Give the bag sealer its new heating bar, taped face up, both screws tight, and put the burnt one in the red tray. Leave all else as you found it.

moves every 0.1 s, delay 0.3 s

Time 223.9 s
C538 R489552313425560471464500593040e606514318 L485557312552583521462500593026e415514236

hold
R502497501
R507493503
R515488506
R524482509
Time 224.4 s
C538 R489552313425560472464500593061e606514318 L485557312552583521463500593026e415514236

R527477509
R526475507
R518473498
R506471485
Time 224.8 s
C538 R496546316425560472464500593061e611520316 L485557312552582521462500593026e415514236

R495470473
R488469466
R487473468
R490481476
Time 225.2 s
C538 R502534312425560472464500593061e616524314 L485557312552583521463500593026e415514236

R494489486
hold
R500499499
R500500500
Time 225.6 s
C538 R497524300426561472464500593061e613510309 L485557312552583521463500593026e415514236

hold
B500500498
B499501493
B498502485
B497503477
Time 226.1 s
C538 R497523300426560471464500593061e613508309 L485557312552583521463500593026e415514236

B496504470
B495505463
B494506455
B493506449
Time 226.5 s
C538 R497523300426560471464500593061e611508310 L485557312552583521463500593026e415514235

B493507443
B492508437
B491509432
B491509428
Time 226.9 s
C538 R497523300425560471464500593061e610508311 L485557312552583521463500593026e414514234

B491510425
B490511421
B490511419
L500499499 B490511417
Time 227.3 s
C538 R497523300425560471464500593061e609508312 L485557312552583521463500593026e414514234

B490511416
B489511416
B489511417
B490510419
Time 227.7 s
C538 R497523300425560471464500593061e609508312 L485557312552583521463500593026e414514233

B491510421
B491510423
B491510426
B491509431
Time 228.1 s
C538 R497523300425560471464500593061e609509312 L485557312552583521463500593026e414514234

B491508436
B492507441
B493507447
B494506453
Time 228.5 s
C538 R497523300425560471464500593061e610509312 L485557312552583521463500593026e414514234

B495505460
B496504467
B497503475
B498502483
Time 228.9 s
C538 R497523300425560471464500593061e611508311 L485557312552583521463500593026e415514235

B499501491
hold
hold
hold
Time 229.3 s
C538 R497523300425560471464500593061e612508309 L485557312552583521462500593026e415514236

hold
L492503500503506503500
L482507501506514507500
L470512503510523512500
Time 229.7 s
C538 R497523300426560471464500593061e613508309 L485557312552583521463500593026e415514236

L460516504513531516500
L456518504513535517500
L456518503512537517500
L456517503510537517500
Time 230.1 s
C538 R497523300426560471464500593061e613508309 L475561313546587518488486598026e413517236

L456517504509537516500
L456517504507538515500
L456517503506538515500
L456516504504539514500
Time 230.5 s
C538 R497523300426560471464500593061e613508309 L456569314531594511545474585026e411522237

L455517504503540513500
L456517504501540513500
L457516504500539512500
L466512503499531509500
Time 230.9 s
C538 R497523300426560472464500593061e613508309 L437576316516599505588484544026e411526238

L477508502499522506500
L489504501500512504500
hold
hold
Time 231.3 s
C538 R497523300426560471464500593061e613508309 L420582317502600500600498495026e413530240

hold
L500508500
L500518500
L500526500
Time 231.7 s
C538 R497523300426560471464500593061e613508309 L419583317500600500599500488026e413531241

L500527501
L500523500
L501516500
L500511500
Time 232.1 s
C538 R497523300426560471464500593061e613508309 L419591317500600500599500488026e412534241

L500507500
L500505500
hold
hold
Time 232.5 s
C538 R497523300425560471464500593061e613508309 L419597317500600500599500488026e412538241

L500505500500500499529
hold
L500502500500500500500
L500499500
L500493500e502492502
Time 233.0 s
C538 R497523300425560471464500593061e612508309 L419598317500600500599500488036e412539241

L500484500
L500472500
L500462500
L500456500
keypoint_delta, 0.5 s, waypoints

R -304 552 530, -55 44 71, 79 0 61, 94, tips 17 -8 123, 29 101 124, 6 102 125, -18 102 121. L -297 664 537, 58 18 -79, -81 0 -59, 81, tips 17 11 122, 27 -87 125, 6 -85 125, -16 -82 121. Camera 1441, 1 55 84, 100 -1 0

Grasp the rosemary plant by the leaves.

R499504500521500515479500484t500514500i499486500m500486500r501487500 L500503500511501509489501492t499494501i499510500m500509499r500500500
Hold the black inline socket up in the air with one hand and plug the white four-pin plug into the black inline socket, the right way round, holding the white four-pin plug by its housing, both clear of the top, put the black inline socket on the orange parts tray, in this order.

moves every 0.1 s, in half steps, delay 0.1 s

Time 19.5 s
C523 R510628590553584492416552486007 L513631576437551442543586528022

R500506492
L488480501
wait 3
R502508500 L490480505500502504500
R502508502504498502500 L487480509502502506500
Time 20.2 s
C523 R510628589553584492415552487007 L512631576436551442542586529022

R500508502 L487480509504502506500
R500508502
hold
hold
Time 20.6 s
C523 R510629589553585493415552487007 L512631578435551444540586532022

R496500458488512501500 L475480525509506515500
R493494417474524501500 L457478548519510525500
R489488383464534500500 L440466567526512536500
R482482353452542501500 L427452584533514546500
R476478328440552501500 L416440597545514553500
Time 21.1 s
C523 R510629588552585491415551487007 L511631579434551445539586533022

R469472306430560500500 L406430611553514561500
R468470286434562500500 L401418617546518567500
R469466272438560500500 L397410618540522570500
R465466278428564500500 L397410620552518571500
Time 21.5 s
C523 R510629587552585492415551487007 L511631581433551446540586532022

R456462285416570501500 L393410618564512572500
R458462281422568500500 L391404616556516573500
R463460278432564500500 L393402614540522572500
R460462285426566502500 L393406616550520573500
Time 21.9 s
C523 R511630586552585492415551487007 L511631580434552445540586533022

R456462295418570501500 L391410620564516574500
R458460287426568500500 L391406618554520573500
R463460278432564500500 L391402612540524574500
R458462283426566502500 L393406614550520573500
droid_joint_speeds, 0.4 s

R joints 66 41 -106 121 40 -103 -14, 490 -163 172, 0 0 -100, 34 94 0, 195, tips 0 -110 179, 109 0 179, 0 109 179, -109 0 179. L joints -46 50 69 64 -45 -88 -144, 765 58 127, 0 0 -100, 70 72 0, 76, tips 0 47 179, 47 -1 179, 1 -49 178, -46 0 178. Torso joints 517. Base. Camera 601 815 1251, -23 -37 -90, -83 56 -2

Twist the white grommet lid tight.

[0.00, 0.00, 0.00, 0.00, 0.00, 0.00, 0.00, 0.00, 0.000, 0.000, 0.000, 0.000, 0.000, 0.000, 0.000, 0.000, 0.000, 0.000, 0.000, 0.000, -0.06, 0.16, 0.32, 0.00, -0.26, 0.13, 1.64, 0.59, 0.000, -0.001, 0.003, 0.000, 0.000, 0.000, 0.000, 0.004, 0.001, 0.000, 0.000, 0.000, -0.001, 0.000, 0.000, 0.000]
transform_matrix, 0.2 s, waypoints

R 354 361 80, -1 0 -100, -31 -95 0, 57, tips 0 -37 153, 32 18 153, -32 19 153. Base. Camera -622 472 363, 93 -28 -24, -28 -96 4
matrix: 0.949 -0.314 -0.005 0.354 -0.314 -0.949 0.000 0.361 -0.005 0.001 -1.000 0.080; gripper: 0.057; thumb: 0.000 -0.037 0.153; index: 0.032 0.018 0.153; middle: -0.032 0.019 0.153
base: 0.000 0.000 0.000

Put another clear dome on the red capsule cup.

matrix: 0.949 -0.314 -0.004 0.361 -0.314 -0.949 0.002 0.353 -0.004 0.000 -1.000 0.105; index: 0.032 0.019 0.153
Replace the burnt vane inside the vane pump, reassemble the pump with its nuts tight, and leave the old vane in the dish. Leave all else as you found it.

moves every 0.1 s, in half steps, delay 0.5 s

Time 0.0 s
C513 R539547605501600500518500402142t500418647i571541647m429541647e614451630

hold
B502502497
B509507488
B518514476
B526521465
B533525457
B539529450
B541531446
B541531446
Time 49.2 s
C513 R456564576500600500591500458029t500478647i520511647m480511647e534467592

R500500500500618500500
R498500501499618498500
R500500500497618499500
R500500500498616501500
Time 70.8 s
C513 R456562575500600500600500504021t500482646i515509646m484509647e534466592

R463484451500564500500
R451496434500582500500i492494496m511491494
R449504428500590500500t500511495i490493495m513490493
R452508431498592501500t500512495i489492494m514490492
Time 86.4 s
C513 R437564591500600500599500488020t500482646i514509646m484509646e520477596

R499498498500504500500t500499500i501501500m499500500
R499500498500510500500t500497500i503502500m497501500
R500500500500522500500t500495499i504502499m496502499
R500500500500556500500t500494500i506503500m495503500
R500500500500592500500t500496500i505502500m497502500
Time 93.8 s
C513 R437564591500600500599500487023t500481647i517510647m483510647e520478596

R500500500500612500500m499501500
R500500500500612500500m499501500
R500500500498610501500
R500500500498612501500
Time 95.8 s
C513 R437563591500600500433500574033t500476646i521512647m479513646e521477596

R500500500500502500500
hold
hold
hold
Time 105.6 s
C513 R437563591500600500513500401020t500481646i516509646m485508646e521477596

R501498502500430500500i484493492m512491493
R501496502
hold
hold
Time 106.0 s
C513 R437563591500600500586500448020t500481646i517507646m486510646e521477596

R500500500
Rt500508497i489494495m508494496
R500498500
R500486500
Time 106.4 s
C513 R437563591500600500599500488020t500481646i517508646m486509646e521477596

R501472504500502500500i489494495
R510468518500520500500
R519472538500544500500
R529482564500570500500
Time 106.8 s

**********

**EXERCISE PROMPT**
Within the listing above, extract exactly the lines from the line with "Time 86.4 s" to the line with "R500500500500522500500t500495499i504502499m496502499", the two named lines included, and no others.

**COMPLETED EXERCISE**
Time 86.4 s
C513 R437564591500600500599500488020t500482646i514509646m484509646e520477596

R499498498500504500500t500499500i501501500m499500500
R499500498500510500500t500497500i503502500m497501500
R500500500500522500500t500495499i504502499m496502499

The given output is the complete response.